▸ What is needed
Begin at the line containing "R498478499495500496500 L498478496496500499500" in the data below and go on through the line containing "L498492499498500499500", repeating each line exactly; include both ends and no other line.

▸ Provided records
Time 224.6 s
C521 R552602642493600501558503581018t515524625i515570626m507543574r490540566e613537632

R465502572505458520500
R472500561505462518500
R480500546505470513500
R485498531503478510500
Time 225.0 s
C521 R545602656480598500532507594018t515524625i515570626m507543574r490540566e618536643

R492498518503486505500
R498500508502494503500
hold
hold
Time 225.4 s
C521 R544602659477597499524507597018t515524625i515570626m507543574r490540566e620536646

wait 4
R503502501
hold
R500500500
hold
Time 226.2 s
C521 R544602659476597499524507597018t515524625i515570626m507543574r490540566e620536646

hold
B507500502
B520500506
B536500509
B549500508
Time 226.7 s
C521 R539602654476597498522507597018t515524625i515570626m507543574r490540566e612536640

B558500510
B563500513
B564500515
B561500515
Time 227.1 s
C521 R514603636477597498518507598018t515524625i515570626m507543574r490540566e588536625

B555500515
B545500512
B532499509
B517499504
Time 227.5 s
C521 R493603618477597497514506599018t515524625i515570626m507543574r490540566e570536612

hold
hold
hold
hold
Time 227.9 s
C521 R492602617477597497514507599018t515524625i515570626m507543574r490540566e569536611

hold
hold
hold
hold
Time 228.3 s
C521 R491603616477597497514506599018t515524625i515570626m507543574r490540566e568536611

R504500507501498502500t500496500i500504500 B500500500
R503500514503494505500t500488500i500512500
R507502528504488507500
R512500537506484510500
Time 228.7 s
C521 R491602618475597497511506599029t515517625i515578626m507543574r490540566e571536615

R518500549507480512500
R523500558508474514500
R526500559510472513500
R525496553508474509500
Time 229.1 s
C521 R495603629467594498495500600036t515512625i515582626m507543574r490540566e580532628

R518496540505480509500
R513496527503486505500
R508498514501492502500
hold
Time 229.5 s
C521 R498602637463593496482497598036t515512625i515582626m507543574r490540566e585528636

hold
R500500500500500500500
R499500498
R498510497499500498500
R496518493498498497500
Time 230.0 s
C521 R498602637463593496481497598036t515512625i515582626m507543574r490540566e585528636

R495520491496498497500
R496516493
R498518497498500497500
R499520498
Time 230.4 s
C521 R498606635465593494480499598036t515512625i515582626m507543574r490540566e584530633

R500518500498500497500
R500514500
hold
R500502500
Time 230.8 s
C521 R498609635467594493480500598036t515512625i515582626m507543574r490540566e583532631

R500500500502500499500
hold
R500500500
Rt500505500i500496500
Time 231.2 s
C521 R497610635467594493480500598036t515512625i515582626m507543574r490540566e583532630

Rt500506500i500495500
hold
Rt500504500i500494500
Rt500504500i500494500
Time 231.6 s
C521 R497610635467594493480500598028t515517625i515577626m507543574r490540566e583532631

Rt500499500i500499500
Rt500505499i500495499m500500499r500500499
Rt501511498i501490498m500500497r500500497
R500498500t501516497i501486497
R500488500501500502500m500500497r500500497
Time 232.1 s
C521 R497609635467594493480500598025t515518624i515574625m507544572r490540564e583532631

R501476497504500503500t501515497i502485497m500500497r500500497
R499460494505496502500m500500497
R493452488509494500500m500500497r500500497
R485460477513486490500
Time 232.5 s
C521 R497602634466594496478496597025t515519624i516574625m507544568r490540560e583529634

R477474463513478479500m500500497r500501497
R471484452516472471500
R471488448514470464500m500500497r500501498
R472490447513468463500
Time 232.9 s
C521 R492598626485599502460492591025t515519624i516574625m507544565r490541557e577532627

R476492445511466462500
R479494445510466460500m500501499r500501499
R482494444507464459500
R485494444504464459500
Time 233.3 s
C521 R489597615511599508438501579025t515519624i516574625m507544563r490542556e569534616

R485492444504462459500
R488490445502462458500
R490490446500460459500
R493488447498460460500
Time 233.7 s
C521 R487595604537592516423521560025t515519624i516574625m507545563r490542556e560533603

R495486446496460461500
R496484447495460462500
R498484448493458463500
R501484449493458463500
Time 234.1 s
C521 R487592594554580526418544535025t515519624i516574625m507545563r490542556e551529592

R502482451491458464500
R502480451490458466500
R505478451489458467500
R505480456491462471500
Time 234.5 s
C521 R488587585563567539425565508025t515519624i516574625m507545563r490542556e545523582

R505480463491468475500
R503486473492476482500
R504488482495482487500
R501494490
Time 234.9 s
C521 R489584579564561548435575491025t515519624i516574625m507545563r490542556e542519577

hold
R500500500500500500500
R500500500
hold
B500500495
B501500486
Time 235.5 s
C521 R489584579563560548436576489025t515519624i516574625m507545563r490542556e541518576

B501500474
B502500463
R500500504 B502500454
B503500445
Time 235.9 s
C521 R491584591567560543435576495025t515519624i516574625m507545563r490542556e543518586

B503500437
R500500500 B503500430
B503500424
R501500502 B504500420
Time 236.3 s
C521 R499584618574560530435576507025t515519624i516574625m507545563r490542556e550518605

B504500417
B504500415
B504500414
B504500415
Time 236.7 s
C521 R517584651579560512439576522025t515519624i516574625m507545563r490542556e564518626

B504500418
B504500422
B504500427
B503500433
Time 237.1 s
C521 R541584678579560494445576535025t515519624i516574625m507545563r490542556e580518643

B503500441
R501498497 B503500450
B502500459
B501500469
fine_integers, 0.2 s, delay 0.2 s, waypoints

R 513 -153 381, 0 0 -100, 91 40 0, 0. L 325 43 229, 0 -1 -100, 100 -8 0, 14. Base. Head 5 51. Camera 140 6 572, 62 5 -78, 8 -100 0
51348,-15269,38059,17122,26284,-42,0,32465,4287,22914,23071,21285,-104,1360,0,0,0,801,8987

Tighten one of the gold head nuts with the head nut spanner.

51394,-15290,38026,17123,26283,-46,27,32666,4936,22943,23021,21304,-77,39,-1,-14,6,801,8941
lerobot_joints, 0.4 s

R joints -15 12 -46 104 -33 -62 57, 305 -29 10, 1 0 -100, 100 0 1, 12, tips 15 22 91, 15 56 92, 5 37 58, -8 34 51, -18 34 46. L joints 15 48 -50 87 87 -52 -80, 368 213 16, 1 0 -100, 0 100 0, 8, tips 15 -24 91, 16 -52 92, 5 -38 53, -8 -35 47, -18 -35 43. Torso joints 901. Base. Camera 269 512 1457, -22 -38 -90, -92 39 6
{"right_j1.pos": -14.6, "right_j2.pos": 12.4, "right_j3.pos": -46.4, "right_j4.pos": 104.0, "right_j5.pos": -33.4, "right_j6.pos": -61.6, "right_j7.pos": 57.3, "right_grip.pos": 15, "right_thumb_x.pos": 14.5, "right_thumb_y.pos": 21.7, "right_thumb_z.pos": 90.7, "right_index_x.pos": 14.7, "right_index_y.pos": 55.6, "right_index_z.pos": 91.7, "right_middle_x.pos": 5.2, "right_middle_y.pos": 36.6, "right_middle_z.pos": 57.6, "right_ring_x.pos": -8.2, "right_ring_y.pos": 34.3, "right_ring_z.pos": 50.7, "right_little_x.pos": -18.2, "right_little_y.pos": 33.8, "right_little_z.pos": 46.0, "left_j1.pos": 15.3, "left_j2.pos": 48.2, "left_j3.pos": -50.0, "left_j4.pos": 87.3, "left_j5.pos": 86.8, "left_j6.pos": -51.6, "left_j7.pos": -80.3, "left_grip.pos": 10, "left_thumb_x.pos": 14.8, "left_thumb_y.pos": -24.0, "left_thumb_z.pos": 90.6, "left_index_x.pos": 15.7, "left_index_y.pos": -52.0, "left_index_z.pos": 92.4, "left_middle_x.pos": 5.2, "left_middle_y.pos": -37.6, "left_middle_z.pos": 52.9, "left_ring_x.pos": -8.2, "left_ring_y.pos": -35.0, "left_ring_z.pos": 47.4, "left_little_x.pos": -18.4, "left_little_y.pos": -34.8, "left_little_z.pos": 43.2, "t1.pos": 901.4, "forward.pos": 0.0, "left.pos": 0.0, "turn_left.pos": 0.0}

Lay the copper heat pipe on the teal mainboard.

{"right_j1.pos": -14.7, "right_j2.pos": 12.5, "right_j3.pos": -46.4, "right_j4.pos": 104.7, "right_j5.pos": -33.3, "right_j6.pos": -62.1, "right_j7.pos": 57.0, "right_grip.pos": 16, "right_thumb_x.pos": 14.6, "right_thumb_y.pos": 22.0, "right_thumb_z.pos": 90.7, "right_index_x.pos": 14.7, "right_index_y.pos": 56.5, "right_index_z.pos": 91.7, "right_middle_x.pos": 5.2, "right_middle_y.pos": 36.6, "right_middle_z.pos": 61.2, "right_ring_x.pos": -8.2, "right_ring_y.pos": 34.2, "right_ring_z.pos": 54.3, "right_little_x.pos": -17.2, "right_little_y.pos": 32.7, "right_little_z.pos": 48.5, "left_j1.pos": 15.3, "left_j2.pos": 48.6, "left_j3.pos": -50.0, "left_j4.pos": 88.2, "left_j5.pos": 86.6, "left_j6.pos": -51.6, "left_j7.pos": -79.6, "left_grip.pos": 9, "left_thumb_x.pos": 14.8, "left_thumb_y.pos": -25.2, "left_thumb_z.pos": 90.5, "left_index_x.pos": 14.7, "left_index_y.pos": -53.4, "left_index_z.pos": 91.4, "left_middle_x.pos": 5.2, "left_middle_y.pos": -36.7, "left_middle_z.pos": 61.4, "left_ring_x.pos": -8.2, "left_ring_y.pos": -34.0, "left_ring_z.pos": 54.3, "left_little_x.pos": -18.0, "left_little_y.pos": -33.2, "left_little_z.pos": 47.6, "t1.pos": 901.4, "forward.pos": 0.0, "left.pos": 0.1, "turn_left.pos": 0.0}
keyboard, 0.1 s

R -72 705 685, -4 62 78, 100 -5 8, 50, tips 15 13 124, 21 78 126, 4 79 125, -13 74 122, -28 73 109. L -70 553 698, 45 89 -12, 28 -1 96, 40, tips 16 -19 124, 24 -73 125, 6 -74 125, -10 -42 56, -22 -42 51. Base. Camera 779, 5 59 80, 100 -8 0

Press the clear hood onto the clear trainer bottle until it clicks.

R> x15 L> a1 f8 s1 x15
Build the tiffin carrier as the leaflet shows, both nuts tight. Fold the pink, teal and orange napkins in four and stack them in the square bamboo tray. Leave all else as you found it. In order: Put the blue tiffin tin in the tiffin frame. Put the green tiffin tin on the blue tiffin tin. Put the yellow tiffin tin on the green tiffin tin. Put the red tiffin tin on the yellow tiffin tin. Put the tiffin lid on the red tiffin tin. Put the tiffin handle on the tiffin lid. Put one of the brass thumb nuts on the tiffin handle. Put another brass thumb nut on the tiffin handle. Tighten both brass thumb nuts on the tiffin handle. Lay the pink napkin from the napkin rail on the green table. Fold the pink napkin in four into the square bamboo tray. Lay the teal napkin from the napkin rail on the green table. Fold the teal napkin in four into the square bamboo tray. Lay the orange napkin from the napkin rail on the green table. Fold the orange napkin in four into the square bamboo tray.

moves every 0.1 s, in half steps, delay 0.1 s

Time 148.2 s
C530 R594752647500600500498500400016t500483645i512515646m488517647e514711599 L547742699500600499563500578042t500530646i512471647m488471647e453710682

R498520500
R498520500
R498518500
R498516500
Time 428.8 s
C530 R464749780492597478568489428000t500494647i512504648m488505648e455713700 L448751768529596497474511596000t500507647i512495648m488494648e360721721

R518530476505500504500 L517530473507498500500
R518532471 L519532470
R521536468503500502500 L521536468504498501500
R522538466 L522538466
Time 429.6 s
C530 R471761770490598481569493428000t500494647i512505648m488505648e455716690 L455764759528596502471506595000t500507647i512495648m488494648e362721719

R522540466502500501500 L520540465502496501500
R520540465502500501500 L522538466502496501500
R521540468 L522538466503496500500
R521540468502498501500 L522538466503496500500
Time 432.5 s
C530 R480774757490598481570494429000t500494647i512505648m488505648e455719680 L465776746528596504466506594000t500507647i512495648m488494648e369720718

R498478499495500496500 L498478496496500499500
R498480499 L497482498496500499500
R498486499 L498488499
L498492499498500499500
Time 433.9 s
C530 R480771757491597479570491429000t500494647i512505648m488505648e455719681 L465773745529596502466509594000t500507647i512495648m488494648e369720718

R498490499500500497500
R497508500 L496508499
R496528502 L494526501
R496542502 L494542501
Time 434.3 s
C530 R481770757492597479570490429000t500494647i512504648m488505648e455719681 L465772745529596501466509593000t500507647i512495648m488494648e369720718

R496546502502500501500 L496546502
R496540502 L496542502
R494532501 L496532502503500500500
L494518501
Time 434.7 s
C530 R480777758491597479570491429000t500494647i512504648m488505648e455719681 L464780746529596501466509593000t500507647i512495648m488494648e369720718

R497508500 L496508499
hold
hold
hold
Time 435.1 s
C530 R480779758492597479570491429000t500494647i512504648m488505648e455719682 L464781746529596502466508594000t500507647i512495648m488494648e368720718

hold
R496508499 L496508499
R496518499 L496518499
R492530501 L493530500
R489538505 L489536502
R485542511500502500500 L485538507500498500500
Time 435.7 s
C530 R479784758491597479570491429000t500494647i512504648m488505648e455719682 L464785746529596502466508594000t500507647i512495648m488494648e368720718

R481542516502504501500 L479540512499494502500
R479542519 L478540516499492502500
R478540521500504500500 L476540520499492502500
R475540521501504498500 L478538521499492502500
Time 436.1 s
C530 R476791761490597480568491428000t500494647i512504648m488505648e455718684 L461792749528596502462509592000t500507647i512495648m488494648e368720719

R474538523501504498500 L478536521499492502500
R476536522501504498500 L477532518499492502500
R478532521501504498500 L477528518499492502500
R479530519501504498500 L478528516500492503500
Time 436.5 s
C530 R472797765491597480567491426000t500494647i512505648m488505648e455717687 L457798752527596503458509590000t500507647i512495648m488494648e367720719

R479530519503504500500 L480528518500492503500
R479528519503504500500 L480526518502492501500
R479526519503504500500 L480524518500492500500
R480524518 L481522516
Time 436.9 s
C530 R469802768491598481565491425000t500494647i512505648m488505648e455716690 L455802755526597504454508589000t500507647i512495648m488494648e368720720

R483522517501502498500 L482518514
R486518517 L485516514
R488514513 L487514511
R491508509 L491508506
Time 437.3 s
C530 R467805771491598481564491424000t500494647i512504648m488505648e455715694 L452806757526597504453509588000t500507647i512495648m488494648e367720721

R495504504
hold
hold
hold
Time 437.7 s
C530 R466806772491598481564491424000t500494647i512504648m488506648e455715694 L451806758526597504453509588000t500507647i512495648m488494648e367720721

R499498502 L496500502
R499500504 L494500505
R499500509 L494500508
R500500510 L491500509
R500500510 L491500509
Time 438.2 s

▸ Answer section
R498478499495500496500 L498478496496500499500
R498480499 L497482498496500499500
R498486499 L498488499
L498492499498500499500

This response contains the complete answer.